- Born: February 16, 1936 Los Angeles, California, U.S.
- Died: February 9, 2012 (aged 75) Carson City, Nevada
- Resting place: East Line Street Cemetery Bishop, California
- Education: UCLA
- Occupation: educator
- Known for: ski racing, quadriplegia, tenacity
- Spouse: John G. Boothe (b.1941-2026) ​ ​(m. 1976; died 2012)​

= Jill Kinmont Boothe =

American alpine skier (1936–2012)

Jill Kinmont Boothe (February 16, 1936 – February 9, 2012) was an American alpine ski racer and schoolteacher. Her life story was turned into two major Hollywood movies The Other Side of the Mountain and its sequel The Other Side of the Mountain Part 2.

Born in Los Angeles, California, Kinmont grew up in Bishop and learned to ski race at Mammoth Mountain in the Sierra Nevada mountains. In early 1955, she was the reigning national champion in the slalom, and a top prospect for a medal at the 1956 Winter Olympics, a year away.
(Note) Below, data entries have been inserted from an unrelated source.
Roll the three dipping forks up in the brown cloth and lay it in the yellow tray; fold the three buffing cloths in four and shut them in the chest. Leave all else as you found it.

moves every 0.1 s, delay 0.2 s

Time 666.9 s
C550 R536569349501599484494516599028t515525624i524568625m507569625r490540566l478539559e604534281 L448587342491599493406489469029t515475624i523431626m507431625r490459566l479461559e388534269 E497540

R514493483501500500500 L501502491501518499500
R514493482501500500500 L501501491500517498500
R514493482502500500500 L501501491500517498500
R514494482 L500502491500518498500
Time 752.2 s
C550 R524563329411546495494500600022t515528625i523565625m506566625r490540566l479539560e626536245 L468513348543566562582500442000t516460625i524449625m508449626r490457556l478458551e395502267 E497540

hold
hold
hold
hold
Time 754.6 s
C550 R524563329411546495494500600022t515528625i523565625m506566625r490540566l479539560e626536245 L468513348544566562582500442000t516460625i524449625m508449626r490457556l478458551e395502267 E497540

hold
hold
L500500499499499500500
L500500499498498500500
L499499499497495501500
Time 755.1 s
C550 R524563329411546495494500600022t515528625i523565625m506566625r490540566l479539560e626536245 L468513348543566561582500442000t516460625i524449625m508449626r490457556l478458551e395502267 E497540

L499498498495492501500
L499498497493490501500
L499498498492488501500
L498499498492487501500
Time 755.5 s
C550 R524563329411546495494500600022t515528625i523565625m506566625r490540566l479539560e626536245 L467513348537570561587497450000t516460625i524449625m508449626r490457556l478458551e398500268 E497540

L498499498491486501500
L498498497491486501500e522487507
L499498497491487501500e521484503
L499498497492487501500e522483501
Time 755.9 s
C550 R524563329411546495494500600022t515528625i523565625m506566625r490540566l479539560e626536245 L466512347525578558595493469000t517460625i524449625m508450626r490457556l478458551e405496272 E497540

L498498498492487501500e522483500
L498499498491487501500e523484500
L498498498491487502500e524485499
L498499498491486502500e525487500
At age 18, Kinmont competed in the giant slalom at the prestigious Snow Cup in Alta, Utah, on January 30, 1955. She suffered a near-fatal accident that resulted in paralysis from the shoulders down. That same week, she had been featured on the cover of Sports Illustrated magazine, dated January 31, 1955.

Kinmont was engaged to ski racer and "daredevil" Dick Buek (1929–1957) at the time of his death, according to her autobiography.

After her rehabilitation, she went on to graduate from UCLA with a B.A. in German and earned a teaching credential from the University of Washington in Seattle. She had a long career as an educator, first in Washington and then in Beverly Hills, California. She taught special education at Bishop Union Elementary School from 1975 to 1996 in her hometown of Bishop. She was an accomplished painter who had many exhibitions of her artwork.

Kinmont was the subject of two movies: The Other Side of the Mountain in 1975, and The Other Side of the Mountain Part 2 in 1978. Both films starred Marilyn Hassett as Kinmont.

Following "fifteen long days of incessant questioning and picture-taking" by reporter Janet Mason and photographer Burk Uzzle, LIFE published a 14-page photographic article in its 19 June 1964 issue about Jill's status nine years after the accident. Mason and Uzzle had a follow-up article about Kinmont eight years later in the 1 September 1972 issue of the same magazine. By then, she spent her summers back in Bishop teaching reading skills to the children of the Bishop Paiute Tribe and training tutors in the Indian reservation.

At age forty, she married trucker John Boothe of Bishop in November 1976, and they made their home in Bishop until shortly before her death.

Jill Boothe died February 9, 2012, at Carson Tahoe Regional Medical Center. The cause of death was not released, and a report that Boothe died of complications related to surgery was not confirmed by the coroner. She lived 57 years past her paralyzing ski accident and is buried in the East Line Street Cemetery in Bishop.

Boothe was inducted into the National Ski Hall of Fame in 1967. She received the Golden Plate Award of the American Academy of Achievement in 1973.